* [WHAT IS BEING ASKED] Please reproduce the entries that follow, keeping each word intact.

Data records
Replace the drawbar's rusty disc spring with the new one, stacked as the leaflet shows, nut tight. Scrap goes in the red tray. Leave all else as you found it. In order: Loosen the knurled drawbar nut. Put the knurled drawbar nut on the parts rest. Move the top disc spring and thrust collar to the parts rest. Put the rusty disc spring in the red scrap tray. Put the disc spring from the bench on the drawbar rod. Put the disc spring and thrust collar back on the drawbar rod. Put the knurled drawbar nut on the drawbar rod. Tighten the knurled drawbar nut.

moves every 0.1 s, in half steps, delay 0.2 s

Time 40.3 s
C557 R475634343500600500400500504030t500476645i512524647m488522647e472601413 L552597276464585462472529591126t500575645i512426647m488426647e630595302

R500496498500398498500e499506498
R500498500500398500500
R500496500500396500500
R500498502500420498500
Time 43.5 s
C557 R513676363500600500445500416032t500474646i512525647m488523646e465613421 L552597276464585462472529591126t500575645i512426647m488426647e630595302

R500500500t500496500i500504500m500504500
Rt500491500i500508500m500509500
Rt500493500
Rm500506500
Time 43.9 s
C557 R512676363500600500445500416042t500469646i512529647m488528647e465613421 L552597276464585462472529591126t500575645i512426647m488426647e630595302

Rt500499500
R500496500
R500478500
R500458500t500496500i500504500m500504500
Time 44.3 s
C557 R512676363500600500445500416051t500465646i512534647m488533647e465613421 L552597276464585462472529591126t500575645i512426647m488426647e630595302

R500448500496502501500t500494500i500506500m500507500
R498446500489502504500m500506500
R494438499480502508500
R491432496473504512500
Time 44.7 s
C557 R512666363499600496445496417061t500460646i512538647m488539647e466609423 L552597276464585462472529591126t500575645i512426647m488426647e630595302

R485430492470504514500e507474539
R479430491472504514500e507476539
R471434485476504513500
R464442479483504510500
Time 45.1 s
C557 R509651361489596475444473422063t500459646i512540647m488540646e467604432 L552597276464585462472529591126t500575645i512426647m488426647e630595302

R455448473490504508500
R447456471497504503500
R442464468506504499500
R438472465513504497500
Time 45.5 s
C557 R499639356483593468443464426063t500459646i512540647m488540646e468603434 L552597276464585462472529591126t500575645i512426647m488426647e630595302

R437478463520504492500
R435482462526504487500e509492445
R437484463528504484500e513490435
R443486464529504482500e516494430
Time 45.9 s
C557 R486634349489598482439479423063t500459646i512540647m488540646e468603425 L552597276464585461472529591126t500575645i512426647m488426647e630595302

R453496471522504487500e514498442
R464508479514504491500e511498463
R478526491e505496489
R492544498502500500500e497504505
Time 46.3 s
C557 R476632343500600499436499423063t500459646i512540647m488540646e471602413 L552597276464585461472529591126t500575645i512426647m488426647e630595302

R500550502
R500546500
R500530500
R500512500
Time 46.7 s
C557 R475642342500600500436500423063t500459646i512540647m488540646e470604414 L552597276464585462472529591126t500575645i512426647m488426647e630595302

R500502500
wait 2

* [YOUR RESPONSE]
Replace the drawbar's rusty disc spring with the new one, stacked as the leaflet shows, nut tight. Scrap goes in the red tray. Leave all else as you found it. In order: Loosen the knurled drawbar nut. Put the knurled drawbar nut on the parts rest. Move the top disc spring and thrust collar to the parts rest. Put the rusty disc spring in the red scrap tray. Put the disc spring from the bench on the drawbar rod. Put the disc spring and thrust collar back on the drawbar rod. Put the knurled drawbar nut on the drawbar rod. Tighten the knurled drawbar nut.

moves every 0.1 s, in half steps, delay 0.2 s

Time 40.3 s
C557 R475634343500600500400500504030t500476645i512524647m488522647e472601413 L552597276464585462472529591126t500575645i512426647m488426647e630595302

R500496498500398498500e499506498
R500498500500398500500
R500496500500396500500
R500498502500420498500
Time 43.5 s
C557 R513676363500600500445500416032t500474646i512525647m488523646e465613421 L552597276464585462472529591126t500575645i512426647m488426647e630595302

R500500500t500496500i500504500m500504500
Rt500491500i500508500m500509500
Rt500493500
Rm500506500
Time 43.9 s
C557 R512676363500600500445500416042t500469646i512529647m488528647e465613421 L552597276464585462472529591126t500575645i512426647m488426647e630595302

Rt500499500
R500496500
R500478500
R500458500t500496500i500504500m500504500
Time 44.3 s
C557 R512676363500600500445500416051t500465646i512534647m488533647e465613421 L552597276464585462472529591126t500575645i512426647m488426647e630595302

R500448500496502501500t500494500i500506500m500507500
R498446500489502504500m500506500
R494438499480502508500
R491432496473504512500
Time 44.7 s
C557 R512666363499600496445496417061t500460646i512538647m488539647e466609423 L552597276464585462472529591126t500575645i512426647m488426647e630595302

R485430492470504514500e507474539
R479430491472504514500e507476539
R471434485476504513500
R464442479483504510500
Time 45.1 s
C557 R509651361489596475444473422063t500459646i512540647m488540646e467604432 L552597276464585462472529591126t500575645i512426647m488426647e630595302

R455448473490504508500
R447456471497504503500
R442464468506504499500
R438472465513504497500
Time 45.5 s
C557 R499639356483593468443464426063t500459646i512540647m488540646e468603434 L552597276464585462472529591126t500575645i512426647m488426647e630595302

R437478463520504492500
R435482462526504487500e509492445
R437484463528504484500e513490435
R443486464529504482500e516494430
Time 45.9 s
C557 R486634349489598482439479423063t500459646i512540647m488540646e468603425 L552597276464585461472529591126t500575645i512426647m488426647e630595302

R453496471522504487500e514498442
R464508479514504491500e511498463
R478526491e505496489
R492544498502500500500e497504505
Time 46.3 s
C557 R476632343500600499436499423063t500459646i512540647m488540646e471602413 L552597276464585461472529591126t500575645i512426647m488426647e630595302

R500550502
R500546500
R500530500
R500512500
Time 46.7 s
C557 R475642342500600500436500423063t500459646i512540647m488540646e470604414 L552597276464585462472529591126t500575645i512426647m488426647e630595302

R500502500
wait 2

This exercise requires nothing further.